I woke up enthusiastically before Helen could even prepare breakfast. I quickly freshened up, made a sandwich with a cheesy cloud omelette seasoned with chives and soy sausages she was cooking. I sprinted towards the elevator and into it, Helen chased after me to ask me to sit and eat before I could go.

"Too late, rusty-Helen" I grinned and waved as the elevator doors closed.

I ran to the university to teach the newer batch a little thermodynamics and rushed to OslynTech to submit my presentation.

As soon as I was done with my presentation, I barged into Dr Blake's cabin.

"Hey!" I said gleefully as I swung the door open.

"Did you get the questions I texted last night?" I asked.

"No 'how are you?' or 'don't die soon, old-man' today?" He chuckled as he came over to me and pulled a chair for me to sit on.

He leaned forward.

"It's for her, isn't it?" He asked, looking straight into my eyes.

"You had notes on the Aryaeks Machine, you tried to modify and rebuild it but failed. Why don't we try again?" I said.

"Time travel is risky, Dave." He said.

"There have been a lot of practical theories and conspiracies. The only thing certain is that The Aryaeks Machine can only predict the future up to 10 years, it can take you ahead in time, but it can't do much as everything will be nothing but Virtual Reality."

"You can't make changes."

"You can't alter time."

"There has to be some other way. I beg, please just be honest." I stammered.

"We all know that energy is proportional in magnitude to the frequency of the radiation it represents. You tamper with this, your reality can change, others realities could change as well." He paused as he exhaled sharply.

He continued, "Even if it did exist, even if you could go back in time and save Xara. What guarantees that the changes will be in this dimension and not another. You could end up splitting reality into two different halves."

"Xara and Dave could be in another dimension, she's still alive, and they get married. Although what if it's in the wrong dimension and in the split reality, not the one you hope you'll return to, here?" He questioned, raising one of his bushy white eyebrows intelligently.

"You need to let go, Dave, this isn't as easy as trying to find Wormholes in space and speeding time by easily passing through it. It's creating a mini wormhole here, on Earth, altering the past and potentially never returning if you get lost. No one has ever travelled before."

"How do you know you'll be okay physically when you're back, even if you manage to get Xara back to life?" Dr Blake questioned, firing one fact over another right into my head.

Sweat beaded my forehead, dripping slowly like a melting glacier as I tried to appear strong

"Do you have the notes?"

"The blueprints?" I pleaded.

"Shredded and burnt." He replied.

''Time travel is simply impossible, the blueprints made no sense whatsoever. In theory, it could work but there is no proof'.' His voice is backed by belief.

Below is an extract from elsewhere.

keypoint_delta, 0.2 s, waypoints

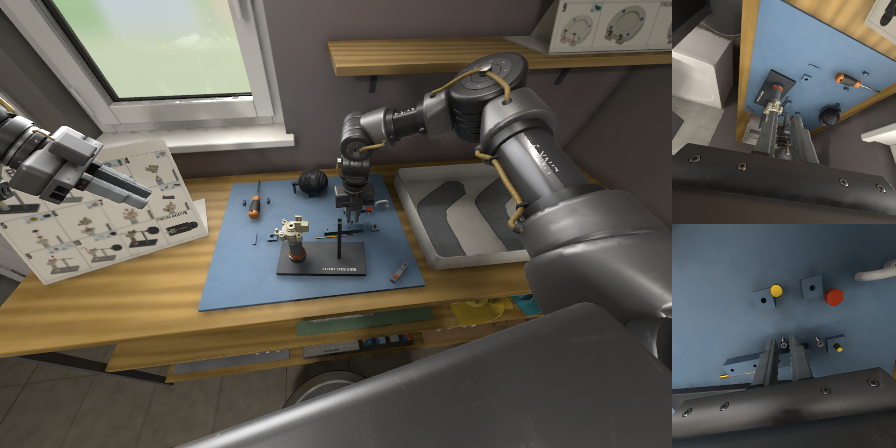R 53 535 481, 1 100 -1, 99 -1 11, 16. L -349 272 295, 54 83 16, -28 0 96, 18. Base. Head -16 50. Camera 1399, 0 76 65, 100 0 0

"You should move on with your life, son." He placed his hand on my back and suggested.

"Xara would want you to move on." He continued.

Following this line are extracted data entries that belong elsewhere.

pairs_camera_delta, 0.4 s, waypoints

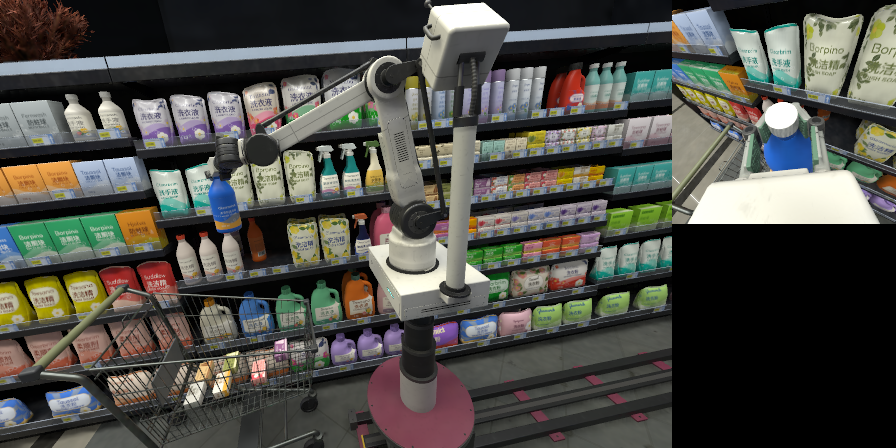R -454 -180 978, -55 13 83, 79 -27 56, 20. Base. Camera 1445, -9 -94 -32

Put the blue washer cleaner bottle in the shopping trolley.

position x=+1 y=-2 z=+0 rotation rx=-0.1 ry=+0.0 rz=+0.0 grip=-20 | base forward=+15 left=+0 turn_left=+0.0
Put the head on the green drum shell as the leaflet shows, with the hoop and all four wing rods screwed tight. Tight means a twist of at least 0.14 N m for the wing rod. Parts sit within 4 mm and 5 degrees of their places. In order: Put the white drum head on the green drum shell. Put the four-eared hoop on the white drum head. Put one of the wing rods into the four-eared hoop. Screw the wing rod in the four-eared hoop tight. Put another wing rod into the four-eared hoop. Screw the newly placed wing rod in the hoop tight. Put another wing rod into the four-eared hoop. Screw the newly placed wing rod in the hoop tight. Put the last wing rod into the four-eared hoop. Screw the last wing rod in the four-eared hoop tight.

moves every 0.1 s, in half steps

"I can't," I smiled and rushed to the cabin's door without letting him see my teary eyes.

"Thank you, Dr Blake. This was helpful." I said, building my voice to be firm enough, strong enough.

I call up my friend from the shredding department and asked him if they keep copies of the originals they destroy. He said no, but he could look in case there were saved folders and get back to me. I couldn't give up,

I called my car to pick me and drove to the beach. The sky was pink and the water calmly clashed against the rocks. I looked up and saw a pair of cranes flying playfully, in love.

These birds specifically mate for life just like albatrosses; however, albatrosses usually mourn for a few years after their mate dies.

Many die mourning too, unlike cranes, who may immediately find a mate for survival's sake...

But which one was I going to be?

The Albatros or the Crane?

Which one is Dave?

The stubborn Albatros or the fast-paced Crane?